Berliner Alternativkultur: Wowereit redet Tacheles
Die von Räumung bedrohten Künstler des Tacheles haben einen neuen Unterstützer: Der Regierende spricht sich gegen ein "Plattmachen" des Projekts aus.
Während in Hamburg Künstler das alternative Gängeviertel besetzen und lautstark um öffentliche Unterstützung und den Erhalt werben mussten, macht das in Berlin in einem vergleichbaren Fall der Regierende Bürgermeister höchstpersönlich. Klaus Wowereit (SPD) sprach sich am Montag mit Verve für den Bestand des Künstlerhauses Tacheles an der Oranienburger Straße aus. Allen Beteiligten müsse klar sein, "dass eine Zwangsversteigerung des Tacheles zu unterbleiben hat", sagte er im Kulturausschuss des Abgeordnetenhauses. Er wolle alles für den Erhalt des Standorts tun. "Kunst dort einfach plattmachen, nein, das geht nicht." Man wünschte sich ähnliches Engagement von Wowereit für andere Alternativprojekte.
Hintergrund von Wowereits Tacheles-Plädoyer ist, dass das 20 Jahre alte Künstlerhaus von der Räumung bedroht ist. Der Gläubiger des Grundstückseigners, die HSH Nordbank (Hamburg), strebt eine Zwangsversteigerung der Immobilie an und will diese zuvor räumen lassen. Angeblich seien die Künstler Entschädigungszahlungen von 108.000 Euro schuldig geblieben. Die Versteigerung begründete die Bank damit, dass der einstige Grundstücksbesitzer - eine Tochter der Fundus-Gruppe - für das 22.000 Quadratmeter große Areal über 70 Millionen Euro Schulden bei der HSH Nordbank angehäuft hatte und damit pleite ist. Darum beabsichtige die Bank, die insgesamt 16 Grundstücke des Tacheles-Areals komplett an Investoren zu veräußern, so Nordbank-Sprecherin Gesine Dähn.

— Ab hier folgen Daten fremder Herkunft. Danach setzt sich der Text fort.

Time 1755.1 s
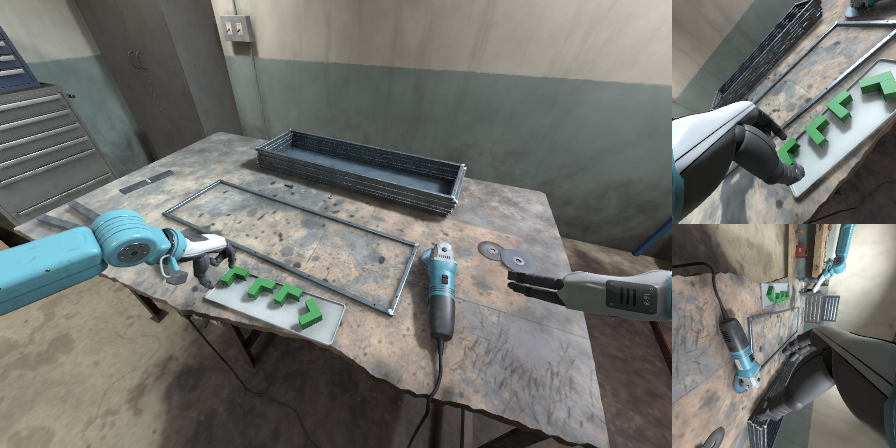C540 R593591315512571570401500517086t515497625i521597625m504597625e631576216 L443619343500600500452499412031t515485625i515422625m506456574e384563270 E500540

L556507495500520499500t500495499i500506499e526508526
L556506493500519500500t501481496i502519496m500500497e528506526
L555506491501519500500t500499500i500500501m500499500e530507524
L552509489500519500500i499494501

Zwar hatte bereits vor zwei Wochen der Senat seine Unterstützung für das Kunsthaus mit Ateliers, Kinos sowie Theater- und Tanzbühnen bekundet. Kulturstaatssekretär André Schmitz wollte deshalb Kontakt mit dem Senat in Hamburg aufnehmen. Diplomatisch sozusagen, weil Berlin keinen direkten Einfluss auf das Privatgeschäft hat.
Wowereits Ausbruch dagegen lässt an Deutlichkeit nichts zu wünschen übrig. "Die Räumung muss bekämpft werden", polterte er. Er forderte Hamburgs Bürgermeister Ole von Beust (CDU) auf, die Bank zu beeinflussen und umzustimmen, zumal diese "gerade mit öffentlichen Geldern gerettet wurde". Zudem sollten sich Hamburg, Berlin und die Bank bemühen, einen Investor zu suchen, der das Tacheles in sein Konzept integriert. Er schloss aber aus, dass Berlin als Käufer des Grundstücks einspringen wird.
Die HSH-Nordbank hält indes weiterhin an ihren Plänen für Räumung und Zwangsversteigerung fest. Aktuell sei man dabei, den Verkehrswert festzustellen. "Die Zwangsversteigerung wird voraussichtlich noch in diesem Jahr stattfinden", sagte Sprecherin Gesine Dähn. Bis dahin wolle man das Gelände geräumt haben. Ein entsprechender Räumungstitel liegt seit 2009 beim Amtsgericht Mitte. Räumen kann die Bank aber erst, wenn die von den in der Tacheles-Ruine verbliebenen Künstlern beantragte Insolvenz beschlossen ist.
Selbst dann dürfte es unübersichtlich werden: Der Verein Tacheles bestreitet, mehr als einen winzigen Teil des Gebäudes für seine Aktivitäten zu nutzen. Die Betreiber der gastronomischen Einrichtungen auf dem Gelände sind keine Vereinsmitglieder mehr, das Entwirren der unübersichtlichen Nutzerstrukturen dürfte der Bank einiges Kopfzerbrechen bereiten. Zugleich dementierte die Bank Gerüchte, wonach ein privater Investor eine Bürgschaft für Teile des Geländes übernommen haben soll.